Still, even the suggestion of changes at TCM is enough to prompt skepticism from its viewers. When a short teaser video was posted to Twitter last week, showing Mankiewicz painting his own set, it elicited a series of quizzical comments. Sam Adams, a senior editor at Slate, wrote in a tweet: “assuming this means a change to ‘HBO Classic’ or some such”
But TCM staffers said this kind of second-guessing was all part of the process. Mankiewicz said he experienced a similar scrutiny when he joined TCM in 2003 as an ongoing host — a role that, up until that time, had been held only by the network’s signature personality, Robert Osborne.
“For not a month or two months but for years, there was a feeling of, Who the hell’s this guy?” Mankiewicz recalled. “Only after two or three years, they were like, This guy talks about the movies, it’s OK, we’re all right.”

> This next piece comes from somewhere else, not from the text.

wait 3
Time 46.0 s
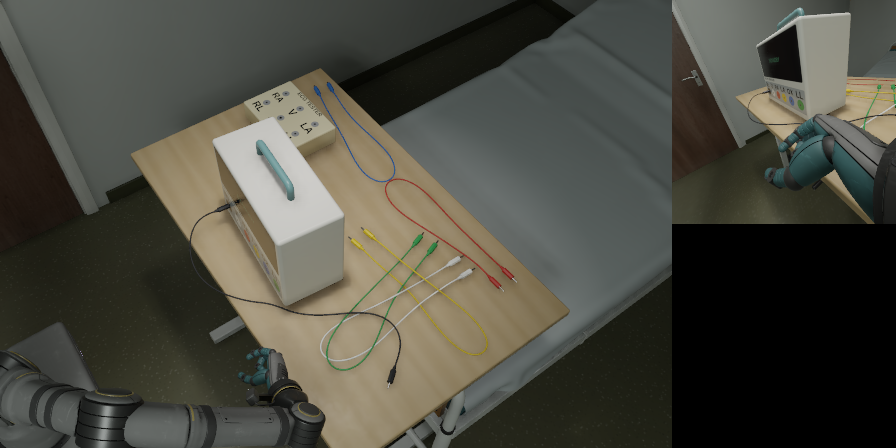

All that was being updated, Mankiewicz said, was the network’s outward look and logo, his set and maybe his clothing. “My wardrobe probably will change a small amount,” he said. “I’m not coming out wearing shorts. That’s not going to happen.”
While technology and platforms will continue to evolve, Mankiewicz said, what will remain the same is TCM’s goal to bring its movies and commentary to all of these places.
“What you experience at TCM, I’m very confident you will be able to experience in 25 years,” he said. “I’m not smart enough to say exactly the manner in which it’s going to get delivered to you. But will you be watching curated movies with a host introduction where the movies are put in context? And will everything on the channel look fantastic the way it does now? Yes, that I am 100 percent certain of.”